Saturday, July 23, 2016

BLUE DOG BLUES



Over 50 years ago African-American Human Rights leader Malcolm X cautioned his community against the perils of blind allegiance to the Democratic Party.  He decried blantant racism of southern democrats and the subtle racism of its northern liberal wing. Malcolm X employed the analogy of the fox and the wolf to explain the motives of a party that in practice, appears no different than its' republican counterpart. It certainly appears just as corrupt. Since the 2010 mid-term elections we have heard of an silent majority that lies in shi'ar cloak within the democratic party. The Blue Dog Democrats as they are called, are those democrats that are actually Republicans in principle. The are for cuts in entitlement programs, small government, but big military spending and most of all, they trend toward established wealth and privilege. A cursory glance of history shows that this group is not a new phenomena in the party. A particularly poignant example is the case of Former Vice President and Secretary of Agriculture, Henry A. Wallace. Like 2016 Presidential Candidate Bernie Sanders, Wallace was an unabashed anti imperialist who supported civil rights, robust unions, checks on Wall Street, and living wages for the American Working Class.  His "Century of the Common Man speech, as well as his support for the New Deal programs of President Franklin Delano Roosevelt made him a dangerous pariah in his own political party.  And like Sanders, he was the choice of over 50% of democratic voters in the country.

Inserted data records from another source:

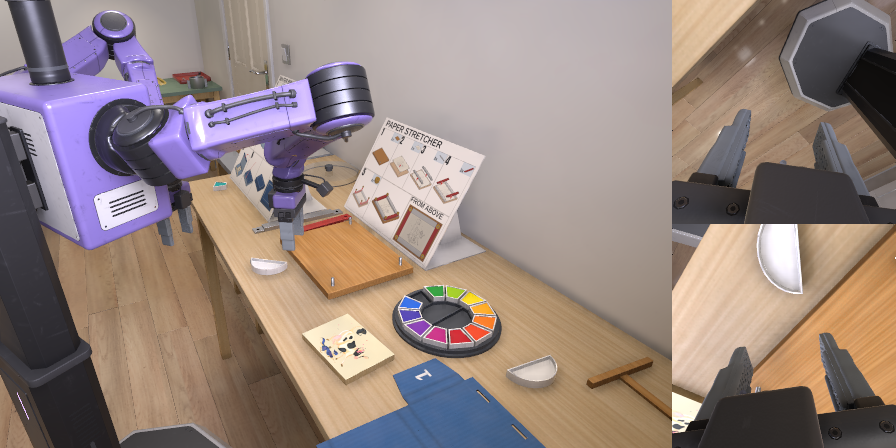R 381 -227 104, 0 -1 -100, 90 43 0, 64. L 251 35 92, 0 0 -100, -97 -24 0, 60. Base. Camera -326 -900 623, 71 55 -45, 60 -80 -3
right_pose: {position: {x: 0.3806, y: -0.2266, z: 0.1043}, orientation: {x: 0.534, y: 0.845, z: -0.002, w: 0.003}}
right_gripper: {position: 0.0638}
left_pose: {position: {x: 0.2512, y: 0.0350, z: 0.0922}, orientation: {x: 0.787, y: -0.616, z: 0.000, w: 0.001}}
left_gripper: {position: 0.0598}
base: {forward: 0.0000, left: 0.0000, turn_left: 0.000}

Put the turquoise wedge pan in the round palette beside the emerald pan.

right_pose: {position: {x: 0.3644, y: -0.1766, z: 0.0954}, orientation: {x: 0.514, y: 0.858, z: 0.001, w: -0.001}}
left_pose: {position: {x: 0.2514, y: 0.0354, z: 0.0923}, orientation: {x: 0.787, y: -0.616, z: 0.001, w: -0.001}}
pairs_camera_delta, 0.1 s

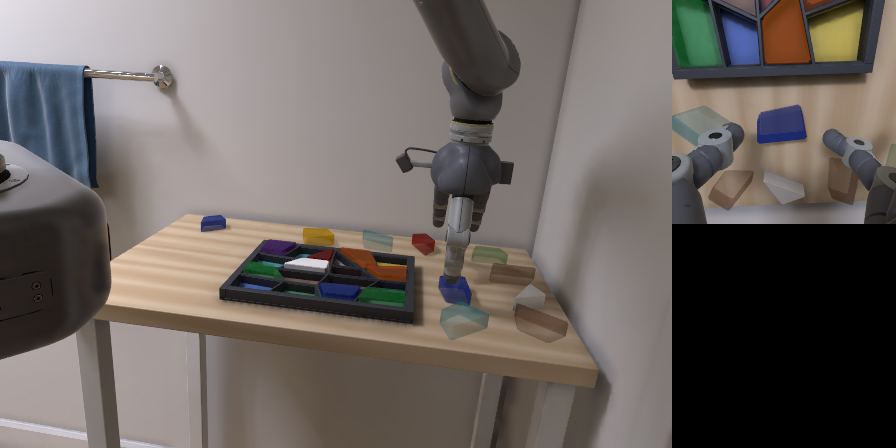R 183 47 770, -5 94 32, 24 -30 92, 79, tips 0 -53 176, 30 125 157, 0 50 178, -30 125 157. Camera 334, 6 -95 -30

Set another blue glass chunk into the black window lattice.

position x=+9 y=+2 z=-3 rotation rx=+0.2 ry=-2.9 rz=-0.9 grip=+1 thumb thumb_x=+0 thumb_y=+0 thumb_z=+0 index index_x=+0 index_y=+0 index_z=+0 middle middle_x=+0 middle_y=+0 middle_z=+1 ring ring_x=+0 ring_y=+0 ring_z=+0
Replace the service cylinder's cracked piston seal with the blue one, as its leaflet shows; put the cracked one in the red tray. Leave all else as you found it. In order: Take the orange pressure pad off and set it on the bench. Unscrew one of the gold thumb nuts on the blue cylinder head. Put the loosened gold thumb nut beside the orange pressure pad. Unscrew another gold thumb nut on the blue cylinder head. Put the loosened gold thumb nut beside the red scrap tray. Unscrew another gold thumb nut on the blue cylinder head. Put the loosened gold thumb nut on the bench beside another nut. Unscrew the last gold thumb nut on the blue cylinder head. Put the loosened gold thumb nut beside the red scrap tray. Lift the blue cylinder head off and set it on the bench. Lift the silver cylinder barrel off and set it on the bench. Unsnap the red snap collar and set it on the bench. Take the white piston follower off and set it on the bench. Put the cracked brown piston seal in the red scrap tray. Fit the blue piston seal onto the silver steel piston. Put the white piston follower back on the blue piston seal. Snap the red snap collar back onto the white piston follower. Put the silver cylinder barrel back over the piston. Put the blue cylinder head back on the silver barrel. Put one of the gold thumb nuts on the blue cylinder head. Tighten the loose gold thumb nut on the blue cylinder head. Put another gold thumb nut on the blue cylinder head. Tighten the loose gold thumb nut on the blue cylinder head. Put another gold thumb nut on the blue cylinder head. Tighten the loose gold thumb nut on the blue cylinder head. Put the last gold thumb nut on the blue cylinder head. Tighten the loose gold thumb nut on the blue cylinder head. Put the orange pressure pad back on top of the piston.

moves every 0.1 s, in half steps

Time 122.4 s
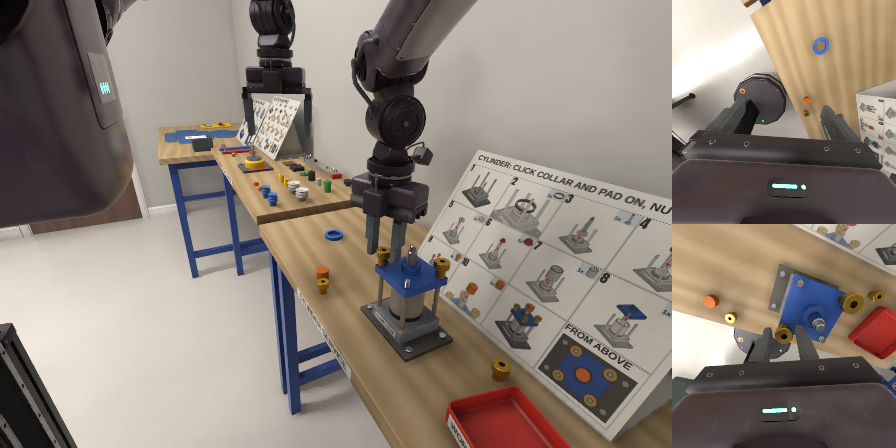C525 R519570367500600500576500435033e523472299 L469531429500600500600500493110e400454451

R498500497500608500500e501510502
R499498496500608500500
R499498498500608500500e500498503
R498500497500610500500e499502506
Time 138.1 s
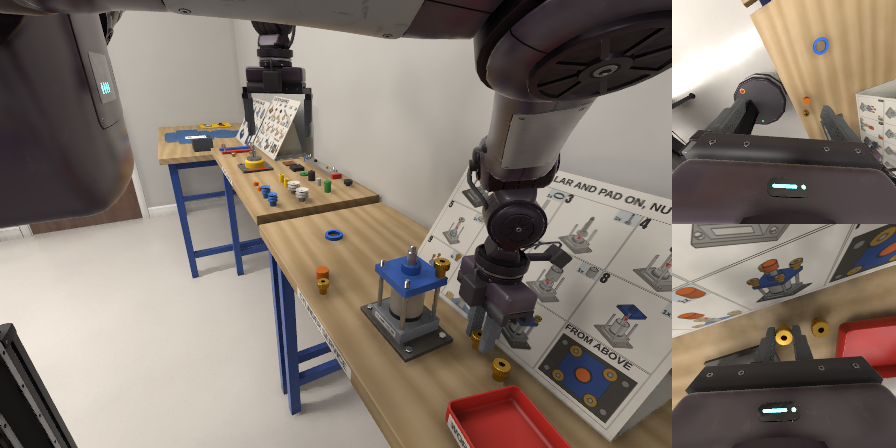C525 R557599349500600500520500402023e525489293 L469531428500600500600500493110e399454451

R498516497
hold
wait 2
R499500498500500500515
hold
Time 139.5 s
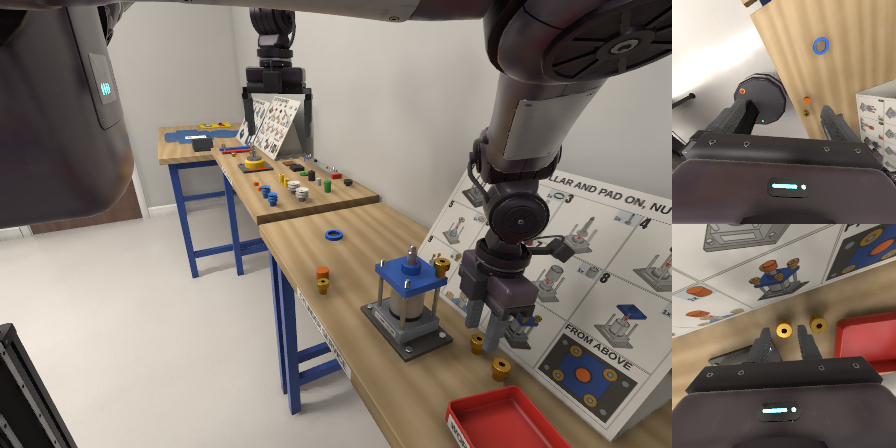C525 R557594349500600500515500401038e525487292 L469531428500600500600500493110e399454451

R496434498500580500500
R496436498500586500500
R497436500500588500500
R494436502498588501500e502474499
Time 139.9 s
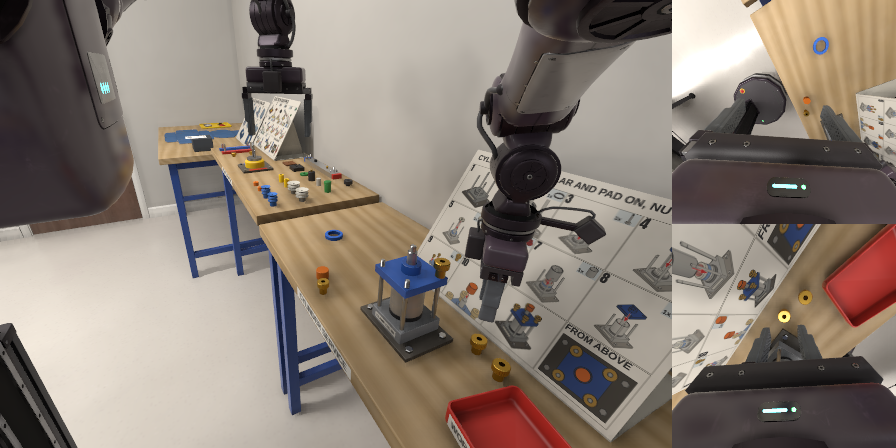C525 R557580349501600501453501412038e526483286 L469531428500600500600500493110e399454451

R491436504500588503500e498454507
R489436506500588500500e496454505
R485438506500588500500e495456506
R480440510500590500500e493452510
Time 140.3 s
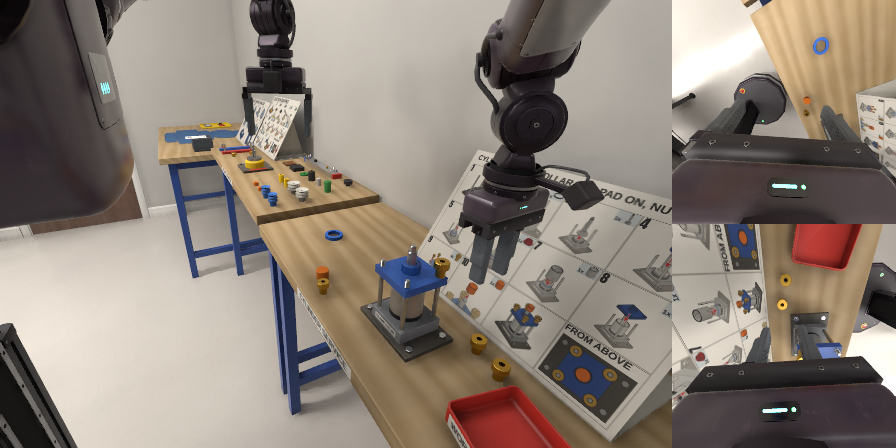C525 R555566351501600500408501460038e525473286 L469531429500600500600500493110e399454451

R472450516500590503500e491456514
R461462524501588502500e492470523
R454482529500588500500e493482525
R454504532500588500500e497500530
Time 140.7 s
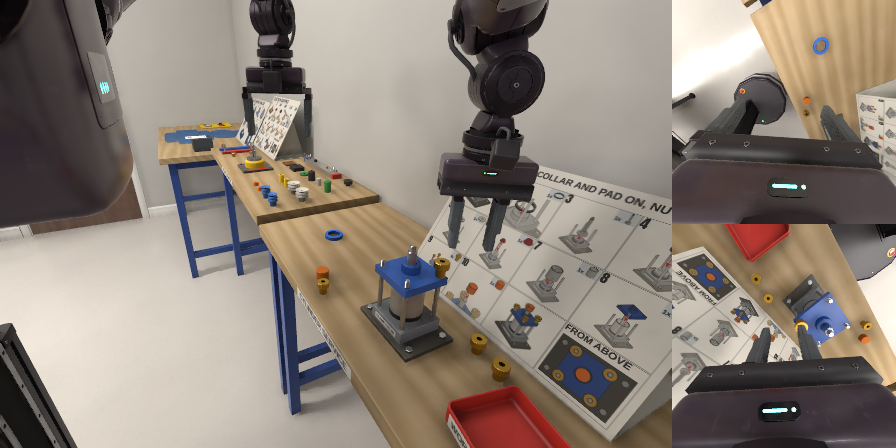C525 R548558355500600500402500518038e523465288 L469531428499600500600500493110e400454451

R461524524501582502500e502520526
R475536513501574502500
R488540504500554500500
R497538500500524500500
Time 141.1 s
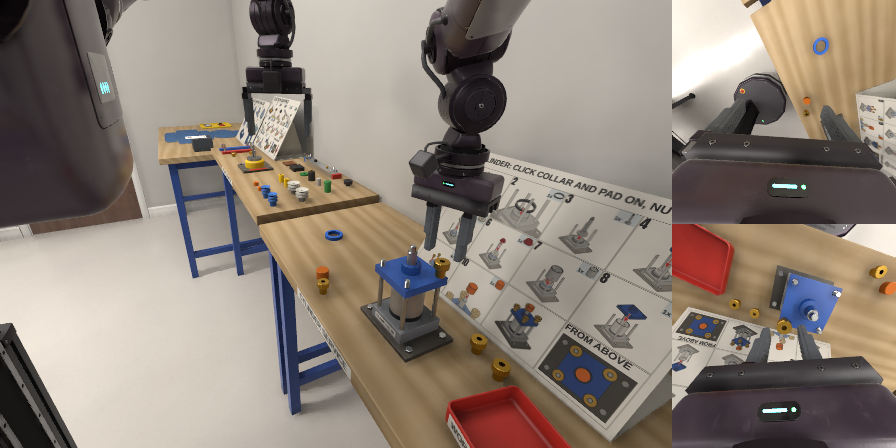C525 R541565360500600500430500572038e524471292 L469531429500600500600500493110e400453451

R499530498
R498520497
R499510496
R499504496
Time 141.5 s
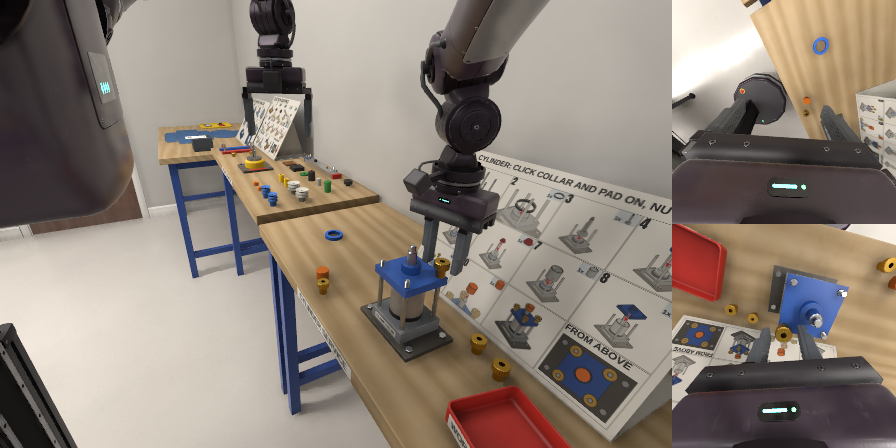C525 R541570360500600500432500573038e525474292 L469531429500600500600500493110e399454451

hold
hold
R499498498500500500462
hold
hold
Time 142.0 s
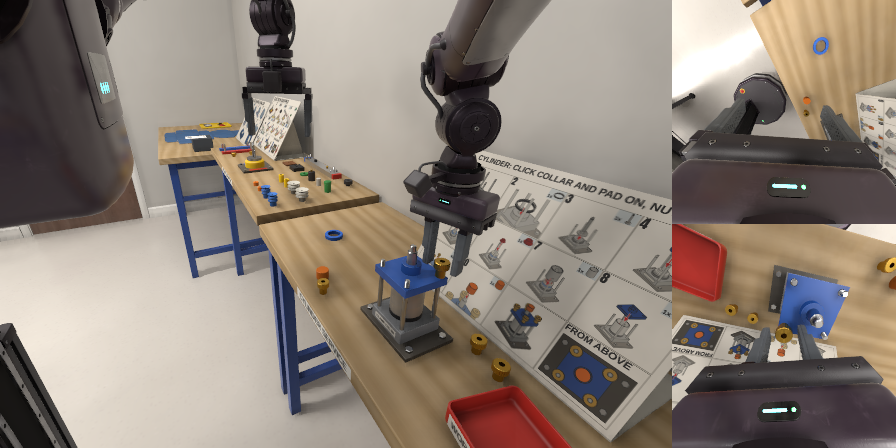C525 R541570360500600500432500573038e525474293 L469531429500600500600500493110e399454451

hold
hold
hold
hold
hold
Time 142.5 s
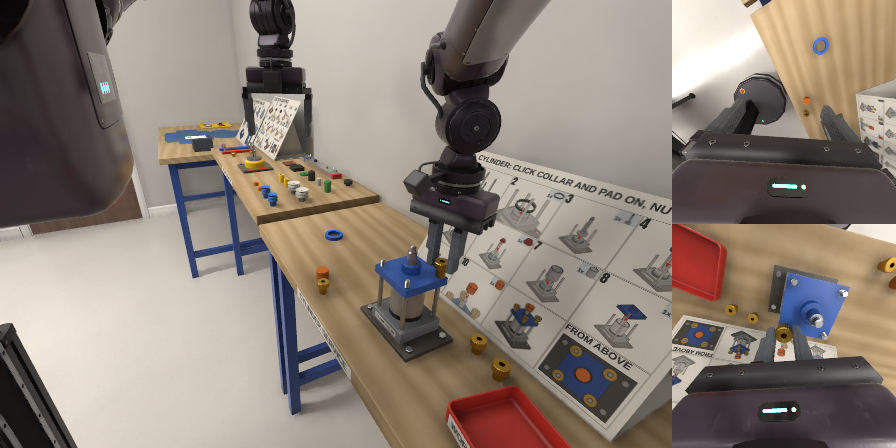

Unfortunately, both were also victims of electoral coup d' etats in the primaries of their own parties. With Wallace, it was DNC Chairman Robert Hannegan, Treasurer Edwin Pauley, and others powerful party bosses, using payoffs, bribes of political offices and manipulation of electoral process, who robbed him (Wallace) of his nomination to the Vice-Presidency on a balmy Chicago night in July 1944. At the very point when Wallace's nomination seemed almost certain, they instructed Session Chairman Samuel Jackson to call an adjournment over the explosive protest of Wallace delegates who were more than ready to seal the deal and send Wallace back to the White House. According to Florida Senator Claude Pepper, Jackson told him that "he had strict instructions from Hannegan (DNC Chair) not to let the delegation nominate the Vice President." In Wallace's place would be Harry S. Truman. Truman was a Senator from Missouri that had as a backer the raining vice-lord of Kansas City; a man named Thomas Pendergast. So prevalent was this influence on Truman, that he was known as the "Senator from Pendergast."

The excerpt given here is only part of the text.